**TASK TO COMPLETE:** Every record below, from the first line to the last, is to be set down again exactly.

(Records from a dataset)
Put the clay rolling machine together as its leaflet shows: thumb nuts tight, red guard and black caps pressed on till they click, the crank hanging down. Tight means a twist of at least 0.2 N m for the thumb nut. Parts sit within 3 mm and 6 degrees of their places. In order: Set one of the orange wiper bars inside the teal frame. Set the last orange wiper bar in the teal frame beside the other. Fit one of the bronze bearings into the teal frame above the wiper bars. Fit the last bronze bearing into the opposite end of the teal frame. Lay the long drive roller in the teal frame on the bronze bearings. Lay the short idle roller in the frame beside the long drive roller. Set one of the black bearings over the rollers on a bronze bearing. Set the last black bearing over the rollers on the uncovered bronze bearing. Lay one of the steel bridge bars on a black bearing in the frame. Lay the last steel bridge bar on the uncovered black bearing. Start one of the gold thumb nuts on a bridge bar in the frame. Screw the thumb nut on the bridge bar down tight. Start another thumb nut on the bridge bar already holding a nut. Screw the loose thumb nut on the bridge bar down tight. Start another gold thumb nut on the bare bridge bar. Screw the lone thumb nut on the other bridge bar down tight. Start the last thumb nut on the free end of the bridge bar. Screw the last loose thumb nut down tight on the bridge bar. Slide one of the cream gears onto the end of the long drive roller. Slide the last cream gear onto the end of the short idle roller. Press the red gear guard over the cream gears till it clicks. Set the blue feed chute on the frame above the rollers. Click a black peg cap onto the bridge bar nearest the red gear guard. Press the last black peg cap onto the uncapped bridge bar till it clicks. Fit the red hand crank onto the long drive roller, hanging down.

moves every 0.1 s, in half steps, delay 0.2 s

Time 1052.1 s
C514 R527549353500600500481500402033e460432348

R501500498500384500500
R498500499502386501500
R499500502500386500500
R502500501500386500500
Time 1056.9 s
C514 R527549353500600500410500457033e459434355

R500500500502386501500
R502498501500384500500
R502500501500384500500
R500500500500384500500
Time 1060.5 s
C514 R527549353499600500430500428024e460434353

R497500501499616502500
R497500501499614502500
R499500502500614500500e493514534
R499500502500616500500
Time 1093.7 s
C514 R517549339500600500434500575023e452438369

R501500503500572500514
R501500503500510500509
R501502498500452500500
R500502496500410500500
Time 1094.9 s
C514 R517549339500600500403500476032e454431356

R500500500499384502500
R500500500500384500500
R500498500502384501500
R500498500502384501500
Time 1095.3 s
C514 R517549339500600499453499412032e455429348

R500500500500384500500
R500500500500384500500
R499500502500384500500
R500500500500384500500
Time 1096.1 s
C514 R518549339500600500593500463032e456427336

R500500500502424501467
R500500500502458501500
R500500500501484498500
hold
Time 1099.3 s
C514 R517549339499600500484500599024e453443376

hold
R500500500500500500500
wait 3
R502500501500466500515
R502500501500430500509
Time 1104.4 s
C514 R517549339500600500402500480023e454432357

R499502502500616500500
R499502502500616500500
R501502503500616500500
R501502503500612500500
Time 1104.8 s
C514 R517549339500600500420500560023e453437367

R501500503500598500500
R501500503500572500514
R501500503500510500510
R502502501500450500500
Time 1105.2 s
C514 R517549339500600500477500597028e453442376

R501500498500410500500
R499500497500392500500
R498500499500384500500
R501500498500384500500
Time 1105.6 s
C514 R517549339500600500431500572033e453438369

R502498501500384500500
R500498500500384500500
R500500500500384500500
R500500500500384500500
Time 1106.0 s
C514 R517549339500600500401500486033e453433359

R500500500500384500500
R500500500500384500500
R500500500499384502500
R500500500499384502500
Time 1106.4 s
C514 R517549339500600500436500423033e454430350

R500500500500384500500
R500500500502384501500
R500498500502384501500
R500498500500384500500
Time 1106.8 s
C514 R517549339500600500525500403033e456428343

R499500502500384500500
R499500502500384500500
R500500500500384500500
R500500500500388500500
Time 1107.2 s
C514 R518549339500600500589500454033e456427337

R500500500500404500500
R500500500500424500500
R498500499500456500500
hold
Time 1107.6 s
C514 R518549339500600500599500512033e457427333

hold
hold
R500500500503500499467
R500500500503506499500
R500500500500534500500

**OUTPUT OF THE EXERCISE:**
Put the clay rolling machine together as its leaflet shows: thumb nuts tight, red guard and black caps pressed on till they click, the crank hanging down. Tight means a twist of at least 0.2 N m for the thumb nut. Parts sit within 3 mm and 6 degrees of their places. In order: Set one of the orange wiper bars inside the teal frame. Set the last orange wiper bar in the teal frame beside the other. Fit one of the bronze bearings into the teal frame above the wiper bars. Fit the last bronze bearing into the opposite end of the teal frame. Lay the long drive roller in the teal frame on the bronze bearings. Lay the short idle roller in the frame beside the long drive roller. Set one of the black bearings over the rollers on a bronze bearing. Set the last black bearing over the rollers on the uncovered bronze bearing. Lay one of the steel bridge bars on a black bearing in the frame. Lay the last steel bridge bar on the uncovered black bearing. Start one of the gold thumb nuts on a bridge bar in the frame. Screw the thumb nut on the bridge bar down tight. Start another thumb nut on the bridge bar already holding a nut. Screw the loose thumb nut on the bridge bar down tight. Start another gold thumb nut on the bare bridge bar. Screw the lone thumb nut on the other bridge bar down tight. Start the last thumb nut on the free end of the bridge bar. Screw the last loose thumb nut down tight on the bridge bar. Slide one of the cream gears onto the end of the long drive roller. Slide the last cream gear onto the end of the short idle roller. Press the red gear guard over the cream gears till it clicks. Set the blue feed chute on the frame above the rollers. Click a black peg cap onto the bridge bar nearest the red gear guard. Press the last black peg cap onto the uncapped bridge bar till it clicks. Fit the red hand crank onto the long drive roller, hanging down.

moves every 0.1 s, in half steps, delay 0.2 s

Time 1052.1 s
C514 R527549353500600500481500402033e460432348

R501500498500384500500
R498500499502386501500
R499500502500386500500
R502500501500386500500
Time 1056.9 s
C514 R527549353500600500410500457033e459434355

R500500500502386501500
R502498501500384500500
R502500501500384500500
R500500500500384500500
Time 1060.5 s
C514 R527549353499600500430500428024e460434353

R497500501499616502500
R497500501499614502500
R499500502500614500500e493514534
R499500502500616500500
Time 1093.7 s
C514 R517549339500600500434500575023e452438369

R501500503500572500514
R501500503500510500509
R501502498500452500500
R500502496500410500500
Time 1094.9 s
C514 R517549339500600500403500476032e454431356

R500500500499384502500
R500500500500384500500
R500498500502384501500
R500498500502384501500
Time 1095.3 s
C514 R517549339500600499453499412032e455429348

R500500500500384500500
R500500500500384500500
R499500502500384500500
R500500500500384500500
Time 1096.1 s
C514 R518549339500600500593500463032e456427336

R500500500502424501467
R500500500502458501500
R500500500501484498500
hold
Time 1099.3 s
C514 R517549339499600500484500599024e453443376

hold
R500500500500500500500
wait 3
R502500501500466500515
R502500501500430500509
Time 1104.4 s
C514 R517549339500600500402500480023e454432357

R499502502500616500500
R499502502500616500500
R501502503500616500500
R501502503500612500500
Time 1104.8 s
C514 R517549339500600500420500560023e453437367

R501500503500598500500
R501500503500572500514
R501500503500510500510
R502502501500450500500
Time 1105.2 s
C514 R517549339500600500477500597028e453442376

R501500498500410500500
R499500497500392500500
R498500499500384500500
R501500498500384500500
Time 1105.6 s
C514 R517549339500600500431500572033e453438369

R502498501500384500500
R500498500500384500500
R500500500500384500500
R500500500500384500500
Time 1106.0 s
C514 R517549339500600500401500486033e453433359

R500500500500384500500
R500500500500384500500
R500500500499384502500
R500500500499384502500
Time 1106.4 s
C514 R517549339500600500436500423033e454430350

R500500500500384500500
R500500500502384501500
R500498500502384501500
R500498500500384500500
Time 1106.8 s
C514 R517549339500600500525500403033e456428343

R499500502500384500500
R499500502500384500500
R500500500500384500500
R500500500500388500500
Time 1107.2 s
C514 R518549339500600500589500454033e456427337

R500500500500404500500
R500500500500424500500
R498500499500456500500
hold
Time 1107.6 s
C514 R518549339500600500599500512033e457427333

hold
hold
R500500500503500499467
R500500500503506499500
R500500500500534500500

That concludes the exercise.